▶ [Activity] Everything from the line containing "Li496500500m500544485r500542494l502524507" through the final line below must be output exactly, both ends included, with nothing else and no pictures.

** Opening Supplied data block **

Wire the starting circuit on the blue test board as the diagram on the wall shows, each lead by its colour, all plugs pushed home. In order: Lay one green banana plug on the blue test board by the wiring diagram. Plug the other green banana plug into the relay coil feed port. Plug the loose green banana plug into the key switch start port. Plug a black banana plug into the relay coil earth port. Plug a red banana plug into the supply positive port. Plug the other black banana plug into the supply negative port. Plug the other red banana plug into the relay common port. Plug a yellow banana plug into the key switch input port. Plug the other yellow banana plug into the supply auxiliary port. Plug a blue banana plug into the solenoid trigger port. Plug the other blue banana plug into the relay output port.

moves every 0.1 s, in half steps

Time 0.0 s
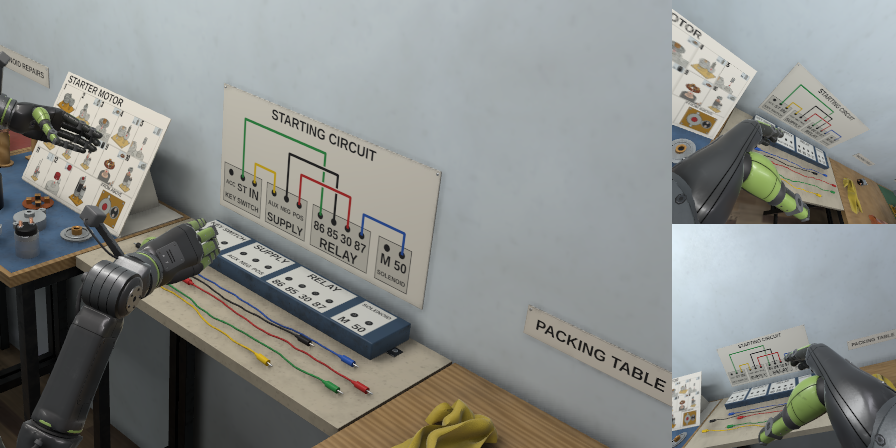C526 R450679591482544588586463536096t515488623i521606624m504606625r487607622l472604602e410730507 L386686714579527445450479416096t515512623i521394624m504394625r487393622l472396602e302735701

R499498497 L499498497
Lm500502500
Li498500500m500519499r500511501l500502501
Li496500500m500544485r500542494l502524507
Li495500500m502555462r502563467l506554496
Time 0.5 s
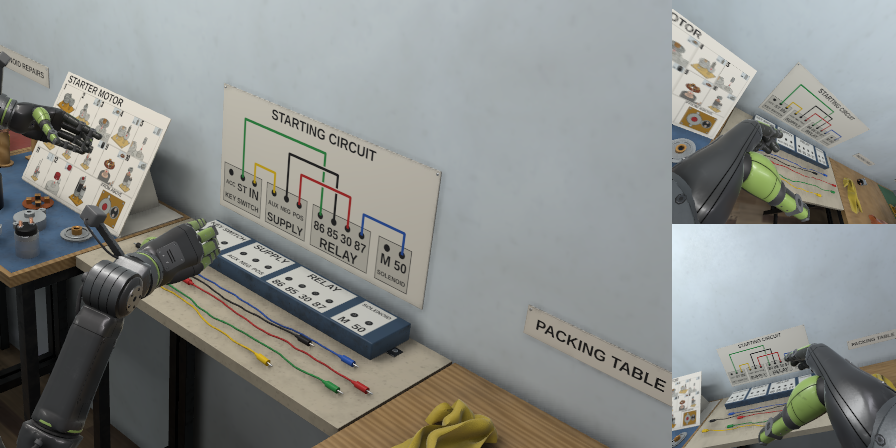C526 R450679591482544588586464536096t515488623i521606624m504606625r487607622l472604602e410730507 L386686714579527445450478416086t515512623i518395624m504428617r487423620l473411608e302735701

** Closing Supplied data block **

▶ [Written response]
Li496500500m500544485r500542494l502524507
Li495500500m502555462r502563467l506554496
Time 0.5 s
C526 R450679591482544588586464536096t515488623i521606624m504606625r487607622l472604602e410730507 L386686714579527445450478416086t515512623i518395624m504428617r487423620l473411608e302735701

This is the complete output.